For some reason, adjectives have been on my heart a lot lately. Now, I know what you’re thinking, “adjectives? As in descriptive words?” Yes – adjectives. During a recent conversation with my friends, somehow we started talking about how one of my friends saw me and I couldn’t help but disagree… I didn’t see myself at all the way they saw me (in the certain scenario at hand). Then, the next day in the women’s Bible study I go to, we were reading a verse from the Bible that talked about a “wise woman.” The verse did not mention her name or any other thing about her besides that she was wise. We were talking about why she was only portrayed as wise and how that affects the story or even how it would affect her. Then I asked the question of whether or not she saw herself as wise, or was it only the people who saw her as such? Then, another question followed… if there were one word that could be used to describe you, one adjective, what would it be? How would the word you give yourself compare to the word others give you?

We all have had to think of ways to describe ourselves, whether it’s through those annoying ice-breakers we’re required to do in class or an assignment that our junior English teacher makes us do (that we also never finish). The point is, at one time or another, you’ve had to think of words that you would attach to yourself. But if you had to choose just one, and that word had to be your identifier, what would it be? We all care about what other’s think of us to some extent (whether you’re willing to admit it or not) and chances are you want the way others see you to match up with how you see yourself. After all, psychologically speaking, we all have a real-self (the way we actually are) and an ideal-self (the way we want to be/be seen). The question is, do yours line up?

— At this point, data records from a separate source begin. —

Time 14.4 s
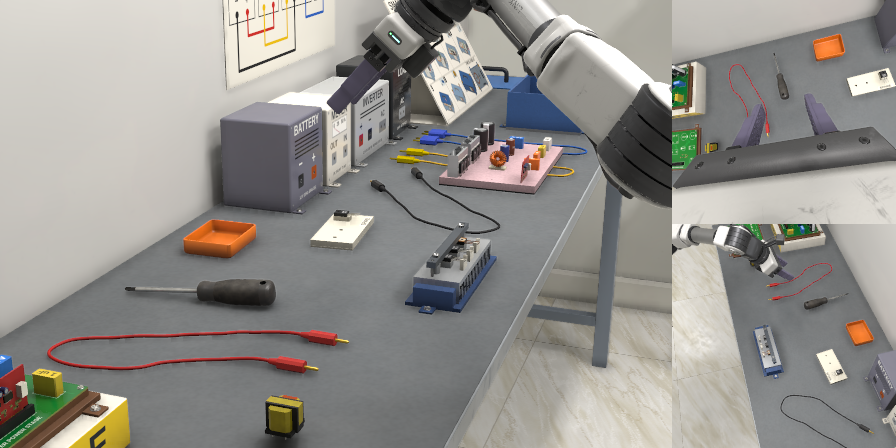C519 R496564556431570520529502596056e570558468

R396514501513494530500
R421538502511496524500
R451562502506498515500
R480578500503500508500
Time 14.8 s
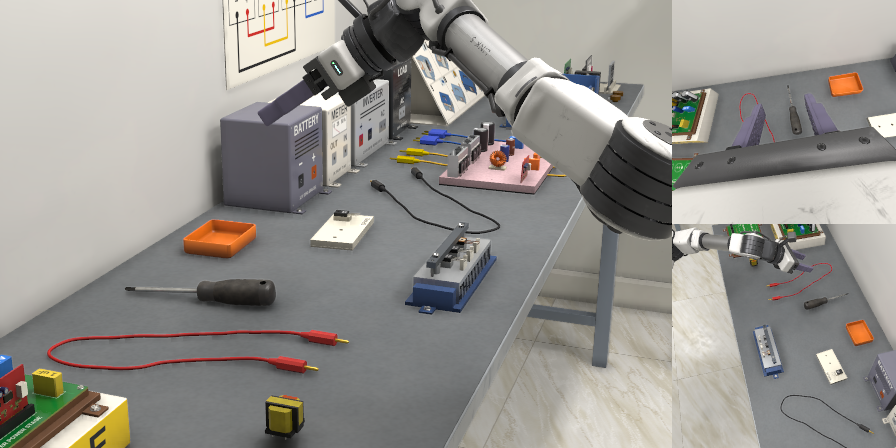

I don’t think mine do – at least not all the time. But I think the whole point of growing as a person is trying to become a better version of yourself – one that lines up with who you want to be and how you want others to see you. I don’t think changing is the hard part. I think accepting the fact that you actually want to change is what’s hard. We all get so used to this idea of accepting ourselves as we are and that’s great because we should accept ourselves, but don’t let that stop you from always trying to be a better person than you were yesterday. Don’t stop thinking about what you want your word (your identifier) to be and striving to make that true. Never get so comfortable with yourself that you stop thinking of more – that you stop thinking of better adjectives.

2 thoughts on “What’s your word?

  1. Fascinating discussion. Great post!
    Maybe describing our gifts is a better idea? Gift is a verb … not to throw you into another word play … but if we can describe our actions or those actions that make us better, would that be a good path to acceptance?
    Thanks for the challenge!

    Liked by 1 person

    1. I like that! I think understanding our actions and their impact on us is a huge part to the overall acceptance and changing process – and it’s so important to understand and recognize the many gifts we all have!